South Korea's Hanwha Aerospace has secured a €5.3 billion ($5.3 billion) contract with Spain to provide advanced self-propelled artillery systems, marking the largest defense export in Korean history and underscoring the transformation of South Korea into a global arms powerhouse driven by decades of investment spurred by the North Korea threat.
The deal, announced by Defense News, will see Hanwha partner with Spanish defense firm Indra to deliver K9 Thunder self-propelled howitzers and associated ammunition, logistics, and training systems. The contract includes technology transfer provisions that will enable Spain to establish domestic production capabilities, a model Hanwha has successfully deployed in Poland, Australia, and Egypt.
"This represents a milestone not just for Hanwha but for Korea's strategic positioning in global defense markets," said Kim Dong-kwan, CEO of Hanwha Aerospace, in a statement. "We're demonstrating that Korean defense technology stands alongside any in the world in terms of capability, reliability, and cost-effectiveness."
The Spanish procurement comes as European nations urgently modernize military capabilities in response to Russia's invasion of Ukraine, which exposed critical gaps in artillery capacity and ammunition stockpiles. South Korea, having maintained continuous investment in conventional weapons systems due to proximity to North Korean artillery threats, finds itself uniquely positioned to meet European demand that traditional suppliers like France and Germany cannot quickly satisfy.
Hanwha's K9 Thunder has become the company's flagship export product, with variants now in service with nine countries. The 155mm self-propelled howitzer can fire up to nine rounds per minute with a range exceeding 40 kilometers using rocket-assisted projectiles, specifications that proved attractive to Poland, which ordered 212 units in 2022, and Australia, which selected the platform to replace aging American M109 howitzers.
"Korea's defense exports aren't just about selling equipment," explained Park Sung-jun, a defense analyst at the Korea Institute for Defense Analyses. "They're offering integrated packages—production, training, sustainment, technology transfer—that give buyer nations genuine industrial capability rather than just importing finished products. That's increasingly valuable to countries seeking strategic autonomy."

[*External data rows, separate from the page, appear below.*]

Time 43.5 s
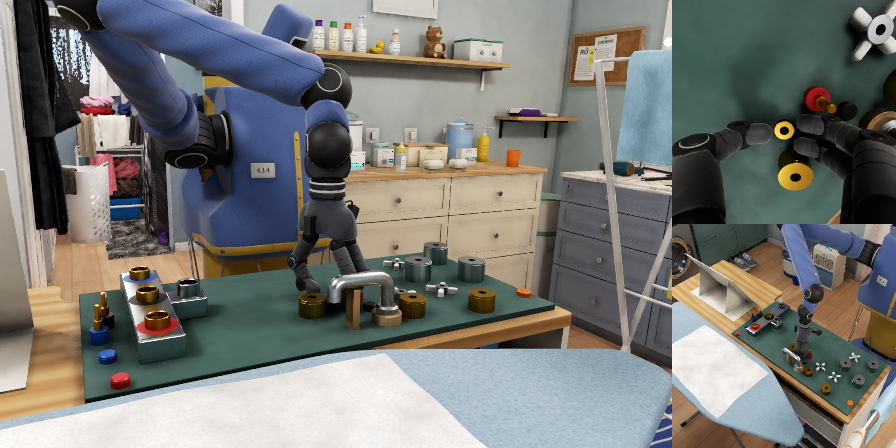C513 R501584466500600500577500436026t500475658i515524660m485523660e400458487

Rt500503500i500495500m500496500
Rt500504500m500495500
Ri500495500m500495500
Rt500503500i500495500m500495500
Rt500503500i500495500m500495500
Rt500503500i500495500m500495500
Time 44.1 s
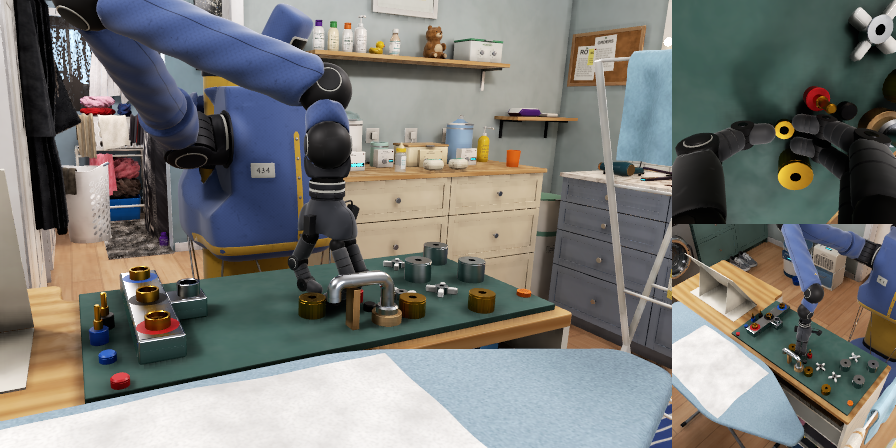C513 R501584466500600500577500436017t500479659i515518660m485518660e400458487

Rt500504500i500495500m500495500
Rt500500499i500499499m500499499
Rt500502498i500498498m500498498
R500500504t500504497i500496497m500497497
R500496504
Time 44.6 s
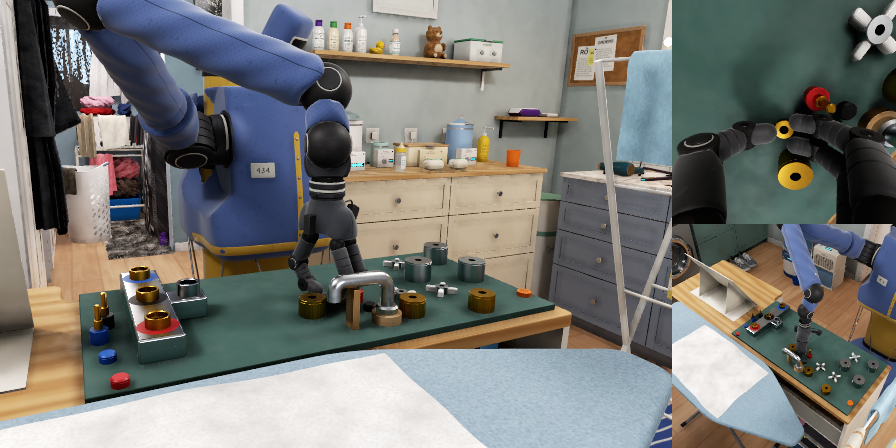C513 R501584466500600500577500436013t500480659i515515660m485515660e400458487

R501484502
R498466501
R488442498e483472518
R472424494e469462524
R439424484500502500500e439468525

The ironies of South Korea's defense industry success are not lost on observers. Decades of existential threat from North Korea, coupled with concerns about alliance reliability following previous U.S. political shifts, drove South Korea to develop indigenous defense capabilities across virtually every domain—from artillery to tanks, fighter jets to submarines, missile defense to electronic warfare.

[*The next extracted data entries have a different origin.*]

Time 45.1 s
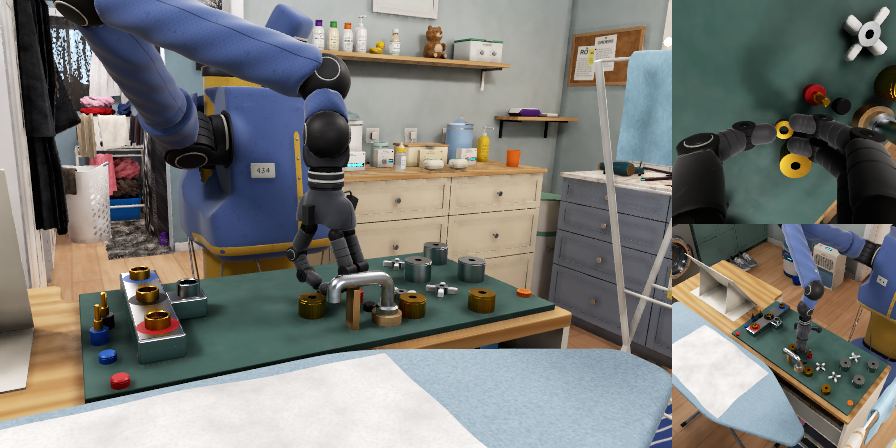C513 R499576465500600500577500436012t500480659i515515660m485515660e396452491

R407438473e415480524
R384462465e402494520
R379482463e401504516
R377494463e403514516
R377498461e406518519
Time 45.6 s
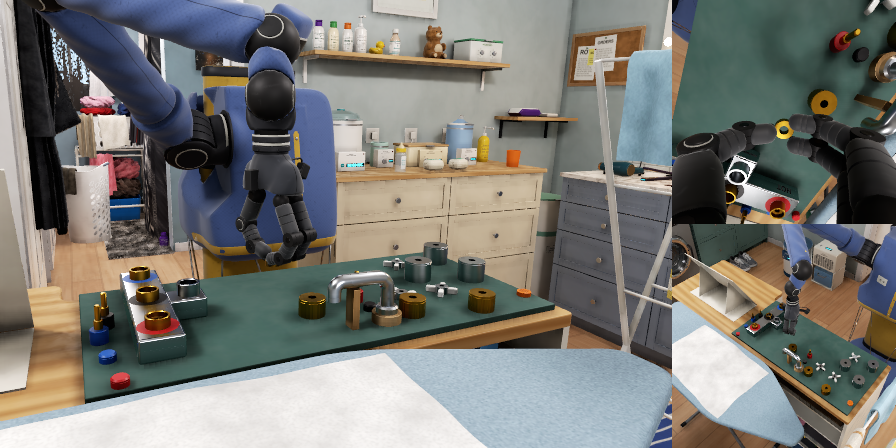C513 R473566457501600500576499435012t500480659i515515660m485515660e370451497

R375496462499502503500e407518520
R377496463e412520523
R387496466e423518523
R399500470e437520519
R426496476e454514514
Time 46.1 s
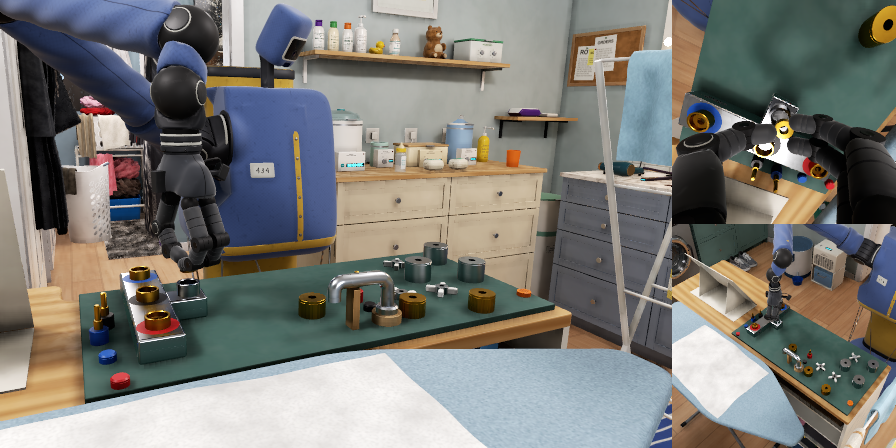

That investment, initially viewed as expensive insurance against abandonment, has matured into a competitive export sector generating over $17 billion in sales in 2025, making South Korea the world's ninth-largest arms exporter, according to Stockholm International Peace Research Institute data. The industry now employs over 90,000 workers and anchors advanced manufacturing ecosystems in cities like Changwon and Sacheon.
"North Korea inadvertently created the conditions for South Korean defense industry excellence," noted Lee Choon-geun, a senior fellow at the Science and Technology Policy Institute. "Constant threat required continuous innovation and production at scale. Now those capabilities are attractive to nations facing their own security challenges."
The Spanish contract also reflects South Korea's strategic balancing act between United States and China. By deepening defense partnerships with European and Indo-Pacific nations, Seoul diversifies its security relationships beyond the U.S. alliance while avoiding direct confrontation with Beijing, which views Korean arms sales to countries like Poland with concern but has limited leverage to prevent them.
Spain's selection of Hanwha over European competitors reportedly came down to cost, delivery timelines, and technology transfer terms. With European defense manufacturers facing multi-year backlogs due to Ukraine-related orders, Hanwha could promise delivery beginning in 2027, years ahead of alternatives. The price point—approximately €15 million per unit including support—undercuts European equivalents by 20-30%.
The deal includes provisions for Spain to establish final assembly and potentially full production at facilities operated by Indra, creating Spanish jobs and industrial capacity. This co-production model has become a Hanwha signature, addressing political sensitivities around defense procurement while building long-term partnership relationships.
For South Korea, defense exports represent more than commercial success. They serve as strategic tools for building political relationships, demonstrating technological sophistication, and positioning the country as a reliable partner beyond its traditional role as a U.S. ally and regional economic power.
In Korea, as across dynamic Asian economies, cultural exports and technological leadership reshape global perceptions—even as security tensions persist. South Korea's emergence as a defense industry leader demonstrates how security pressures, when coupled with industrial policy and technological investment, can transform perceived vulnerabilities into strategic advantages—a lesson with relevance far beyond the Korean Peninsula.